On 5 July 2013 01:51, Gábor Molnár <gabor.molnar@sch.bme.hu> wrote:
> An important detail was left out:
>   3.3. step: if the entry was inserted, set the reference flag to true on
> it.
>
>
> 2013/7/5 Gábor Molnár <gabor.molnar@sch.bme.hu>
>>
>> This a proposal for a seemingly minor change, that could make it possible
>> to implement
>> a streaming encoder/decoder for the compression spec, and make the
>> decoding process
>> simpler. It would also eliminate certain corner cases, like the shadowing
>> problem.
>>
>> There's a lot of talk recently on enforcing the memory usage limits of the
>> compression
>> spec. There's one component however, that we don't take into account when
>> computing
>> the memory usage of compression implementations: it's the Working Set. The
>> problem
>> is that it can grow without bounds, since as far as I know, HTTP does not
>> impose limits
>> on the size of the header set. I tried to come up with a decoder
>> implementation
>> architecture for the compression spec that would not have to store the
>> whole set in the
>> memory.
>>
>> Such a decoder would instead stream the output of the decoding process,
>> header by
>> header. This seems to be a legitimate approach, since most of the
>> memory-conscious
>> parsers I know are implemented as streaming parsers (streaming json, xml,
>> http, ... parsers). Gzip, the base of the previously used header
>> compression mechanism
>> is a streaming compressor/decompressor as well, of course.
>>
>> It turns out that it is not possible to implement the current spec as a
>> streaming parser.
>> The only reason is this: if an entry gets inserted into the working set,
>> it is not guaranteed
>> that it will remain there until the end of the decompression process,
>> since it could be
>> deleted any time. Because of this, it is not possible to emit any headers
>> until the end
>> of the process.
>>
>> I propose a simple change, that could, however, guarantee this: in header
>> blocks, Indexed
>> Representations should come first. This would guarantee that after the
>> Indexed
>> Representations are over, there will be no deletion from the Working Set.
>> This is the only
>> thing that would have to be changed. Existing decoding process can be
>> applied as if nothing
>> would change.
>>
>> But it is now possible to implement a streaming, and - as a side effect -
>> much simpler
>> decoder like this:
>>
>> 0. There's only one component: the Header Table. An entry in the Header
>> Table is a
>>     name-value pair with an index (just like before), and a 'reference'
>> flag that is not set by
>>     default.
>> 1. First phase of decoding: dealing with indexed representations. Indexed
>> representations
>>     simply flip the 'reference' flag on the entry they reference.

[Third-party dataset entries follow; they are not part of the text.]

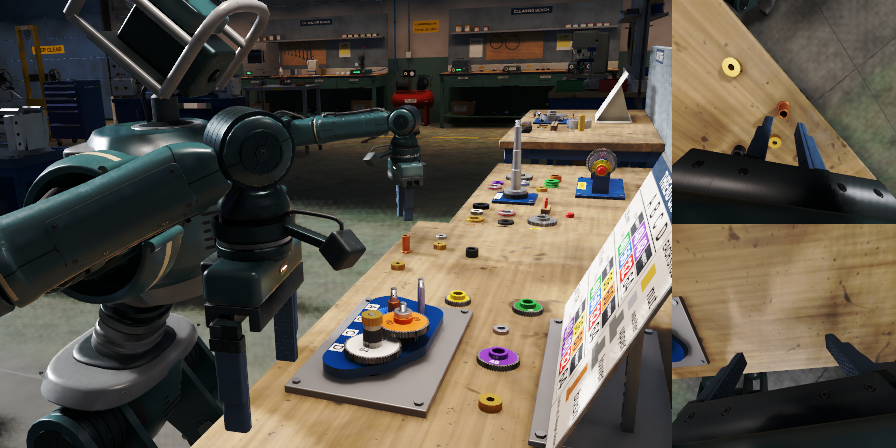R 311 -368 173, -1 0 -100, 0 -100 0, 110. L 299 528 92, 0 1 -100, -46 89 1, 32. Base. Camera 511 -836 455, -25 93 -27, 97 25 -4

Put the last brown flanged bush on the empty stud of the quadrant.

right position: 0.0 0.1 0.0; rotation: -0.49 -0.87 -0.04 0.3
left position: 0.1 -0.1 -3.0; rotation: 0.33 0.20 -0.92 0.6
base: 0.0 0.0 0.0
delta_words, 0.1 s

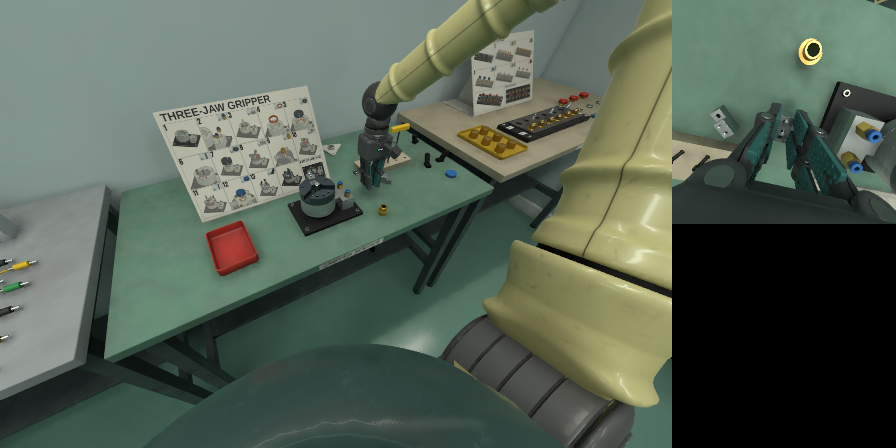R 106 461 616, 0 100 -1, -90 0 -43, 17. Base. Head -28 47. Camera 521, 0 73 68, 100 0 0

>> 2. Second phase of decoding: before starting the processing of literal
>> representations, emit
>>     every name-value pair that is flagged in the Header Table.
>> 3. Third phase of decoding: for every literal representations:
>>   1. emit the name-value pair
>>   2. insert it in the table if needed (incremental or substitution
>> indexing with table size
>>       enforcement)
>> 4. When a new header block arrives, jump to 1.
>>
>> It is maybe not obvious at first, but this process is equivalent the the
>> current decoding process,
>> if indexed representations come first. Please point out corner cases if
>> you find any.
>>
>> I think that the 'Indexed Representations come first' pattern is something
>> that comes naturally
>> when implementing an encoder. Even examples in the spec can remain
>> unchanged, since they
>> follow this pattern already.
>>
>> Regards,
>>   Gábor
>
>
Received on Friday, 5 July 2013 17:39:14 UTC